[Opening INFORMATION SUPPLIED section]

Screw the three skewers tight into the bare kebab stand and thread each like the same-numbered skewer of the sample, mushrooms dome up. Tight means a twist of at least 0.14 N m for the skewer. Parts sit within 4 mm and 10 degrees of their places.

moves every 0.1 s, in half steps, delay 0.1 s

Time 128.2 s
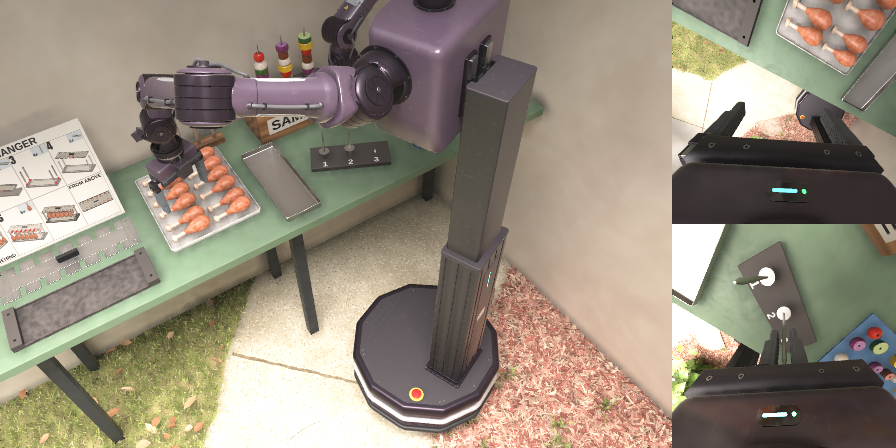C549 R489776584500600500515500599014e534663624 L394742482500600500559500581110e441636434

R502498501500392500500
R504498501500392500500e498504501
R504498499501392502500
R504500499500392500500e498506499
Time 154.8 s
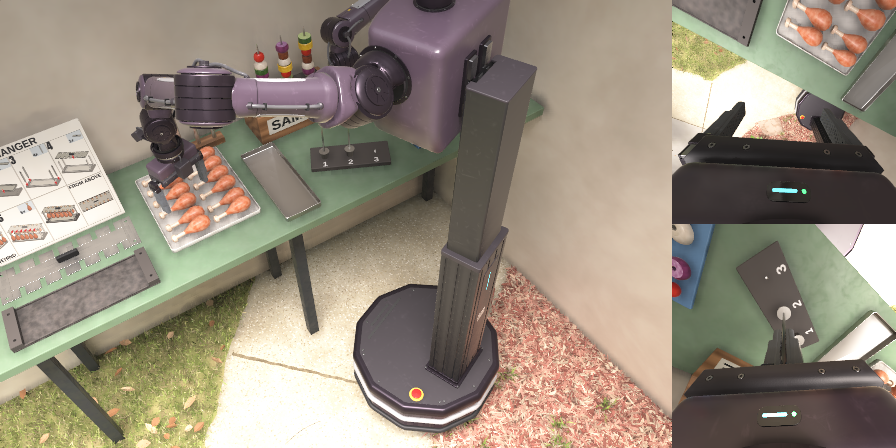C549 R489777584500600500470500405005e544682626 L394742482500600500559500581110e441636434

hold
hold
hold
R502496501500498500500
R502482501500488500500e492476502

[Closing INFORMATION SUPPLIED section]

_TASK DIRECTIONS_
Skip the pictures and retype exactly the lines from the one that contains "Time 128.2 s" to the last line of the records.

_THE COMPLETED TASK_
Time 128.2 s
C549 R489776584500600500515500599014e534663624 L394742482500600500559500581110e441636434

R502498501500392500500
R504498501500392500500e498504501
R504498499501392502500
R504500499500392500500e498506499
Time 154.8 s
C549 R489777584500600500470500405005e544682626 L394742482500600500559500581110e441636434

hold
hold
hold
R502496501500498500500
R502482501500488500500e492476502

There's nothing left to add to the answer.